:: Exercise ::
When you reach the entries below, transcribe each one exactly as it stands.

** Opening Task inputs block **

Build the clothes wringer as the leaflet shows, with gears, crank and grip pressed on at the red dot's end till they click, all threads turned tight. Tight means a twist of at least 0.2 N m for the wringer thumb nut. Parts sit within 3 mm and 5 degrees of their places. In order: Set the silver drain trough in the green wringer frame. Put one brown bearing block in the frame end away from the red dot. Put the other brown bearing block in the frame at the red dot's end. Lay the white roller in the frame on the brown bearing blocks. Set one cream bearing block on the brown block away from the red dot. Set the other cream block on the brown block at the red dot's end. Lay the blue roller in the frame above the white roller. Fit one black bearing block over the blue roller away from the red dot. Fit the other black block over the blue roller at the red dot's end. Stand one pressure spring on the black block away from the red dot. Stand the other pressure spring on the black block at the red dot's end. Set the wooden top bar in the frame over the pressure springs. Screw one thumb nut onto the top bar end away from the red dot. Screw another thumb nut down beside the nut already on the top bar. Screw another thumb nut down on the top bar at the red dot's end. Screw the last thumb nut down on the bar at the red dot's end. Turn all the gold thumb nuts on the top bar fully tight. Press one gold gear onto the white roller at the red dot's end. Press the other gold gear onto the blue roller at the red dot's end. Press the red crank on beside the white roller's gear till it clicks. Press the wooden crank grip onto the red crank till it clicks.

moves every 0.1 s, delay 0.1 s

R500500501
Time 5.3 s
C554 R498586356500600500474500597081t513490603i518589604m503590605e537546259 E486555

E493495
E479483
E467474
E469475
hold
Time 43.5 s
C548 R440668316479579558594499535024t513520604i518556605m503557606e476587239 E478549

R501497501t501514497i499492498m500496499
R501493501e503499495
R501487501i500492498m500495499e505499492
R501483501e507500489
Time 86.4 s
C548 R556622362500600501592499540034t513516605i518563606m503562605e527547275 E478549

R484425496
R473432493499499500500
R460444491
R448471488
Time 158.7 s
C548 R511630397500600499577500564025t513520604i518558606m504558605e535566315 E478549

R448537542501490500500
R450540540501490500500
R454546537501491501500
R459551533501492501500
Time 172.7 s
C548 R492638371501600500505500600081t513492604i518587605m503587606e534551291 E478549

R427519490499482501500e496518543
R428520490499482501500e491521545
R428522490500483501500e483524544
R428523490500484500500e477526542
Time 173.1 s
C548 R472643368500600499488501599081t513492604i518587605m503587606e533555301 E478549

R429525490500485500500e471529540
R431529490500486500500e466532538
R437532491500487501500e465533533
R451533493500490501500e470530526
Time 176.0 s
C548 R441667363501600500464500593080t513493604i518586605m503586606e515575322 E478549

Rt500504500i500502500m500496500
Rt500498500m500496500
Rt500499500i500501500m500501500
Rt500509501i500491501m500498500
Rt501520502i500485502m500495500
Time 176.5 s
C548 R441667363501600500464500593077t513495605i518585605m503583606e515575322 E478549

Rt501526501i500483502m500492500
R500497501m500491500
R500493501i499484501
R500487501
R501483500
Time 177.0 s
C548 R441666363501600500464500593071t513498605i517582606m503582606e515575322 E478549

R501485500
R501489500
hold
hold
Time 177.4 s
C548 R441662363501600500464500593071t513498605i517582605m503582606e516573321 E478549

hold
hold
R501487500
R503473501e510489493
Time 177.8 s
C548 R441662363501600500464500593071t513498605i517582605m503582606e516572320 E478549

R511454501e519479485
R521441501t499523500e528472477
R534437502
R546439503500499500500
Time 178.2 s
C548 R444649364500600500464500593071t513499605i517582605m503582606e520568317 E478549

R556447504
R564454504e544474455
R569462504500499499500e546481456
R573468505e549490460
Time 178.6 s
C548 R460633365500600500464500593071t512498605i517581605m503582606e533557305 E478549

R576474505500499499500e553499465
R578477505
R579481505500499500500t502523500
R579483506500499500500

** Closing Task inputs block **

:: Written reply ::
Build the clothes wringer as the leaflet shows, with gears, crank and grip pressed on at the red dot's end till they click, all threads turned tight. Tight means a twist of at least 0.2 N m for the wringer thumb nut. Parts sit within 3 mm and 5 degrees of their places. In order: Set the silver drain trough in the green wringer frame. Put one brown bearing block in the frame end away from the red dot. Put the other brown bearing block in the frame at the red dot's end. Lay the white roller in the frame on the brown bearing blocks. Set one cream bearing block on the brown block away from the red dot. Set the other cream block on the brown block at the red dot's end. Lay the blue roller in the frame above the white roller. Fit one black bearing block over the blue roller away from the red dot. Fit the other black block over the blue roller at the red dot's end. Stand one pressure spring on the black block away from the red dot. Stand the other pressure spring on the black block at the red dot's end. Set the wooden top bar in the frame over the pressure springs. Screw one thumb nut onto the top bar end away from the red dot. Screw another thumb nut down beside the nut already on the top bar. Screw another thumb nut down on the top bar at the red dot's end. Screw the last thumb nut down on the bar at the red dot's end. Turn all the gold thumb nuts on the top bar fully tight. Press one gold gear onto the white roller at the red dot's end. Press the other gold gear onto the blue roller at the red dot's end. Press the red crank on beside the white roller's gear till it clicks. Press the wooden crank grip onto the red crank till it clicks.

moves every 0.1 s, delay 0.1 s

R500500501
Time 5.3 s
C554 R498586356500600500474500597081t513490603i518589604m503590605e537546259 E486555

E493495
E479483
E467474
E469475
hold
Time 43.5 s
C548 R440668316479579558594499535024t513520604i518556605m503557606e476587239 E478549

R501497501t501514497i499492498m500496499
R501493501e503499495
R501487501i500492498m500495499e505499492
R501483501e507500489
Time 86.4 s
C548 R556622362500600501592499540034t513516605i518563606m503562605e527547275 E478549

R484425496
R473432493499499500500
R460444491
R448471488
Time 158.7 s
C548 R511630397500600499577500564025t513520604i518558606m504558605e535566315 E478549

R448537542501490500500
R450540540501490500500
R454546537501491501500
R459551533501492501500
Time 172.7 s
C548 R492638371501600500505500600081t513492604i518587605m503587606e534551291 E478549

R427519490499482501500e496518543
R428520490499482501500e491521545
R428522490500483501500e483524544
R428523490500484500500e477526542
Time 173.1 s
C548 R472643368500600499488501599081t513492604i518587605m503587606e533555301 E478549

R429525490500485500500e471529540
R431529490500486500500e466532538
R437532491500487501500e465533533
R451533493500490501500e470530526
Time 176.0 s
C548 R441667363501600500464500593080t513493604i518586605m503586606e515575322 E478549

Rt500504500i500502500m500496500
Rt500498500m500496500
Rt500499500i500501500m500501500
Rt500509501i500491501m500498500
Rt501520502i500485502m500495500
Time 176.5 s
C548 R441667363501600500464500593077t513495605i518585605m503583606e515575322 E478549

Rt501526501i500483502m500492500
R500497501m500491500
R500493501i499484501
R500487501
R501483500
Time 177.0 s
C548 R441666363501600500464500593071t513498605i517582606m503582606e515575322 E478549

R501485500
R501489500
hold
hold
Time 177.4 s
C548 R441662363501600500464500593071t513498605i517582605m503582606e516573321 E478549

hold
hold
R501487500
R503473501e510489493
Time 177.8 s
C548 R441662363501600500464500593071t513498605i517582605m503582606e516572320 E478549

R511454501e519479485
R521441501t499523500e528472477
R534437502
R546439503500499500500
Time 178.2 s
C548 R444649364500600500464500593071t513499605i517582605m503582606e520568317 E478549

R556447504
R564454504e544474455
R569462504500499499500e546481456
R573468505e549490460
Time 178.6 s
C548 R460633365500600500464500593071t512498605i517581605m503582606e533557305 E478549

R576474505500499499500e553499465
R578477505
R579481505500499500500t502523500
R579483506500499500500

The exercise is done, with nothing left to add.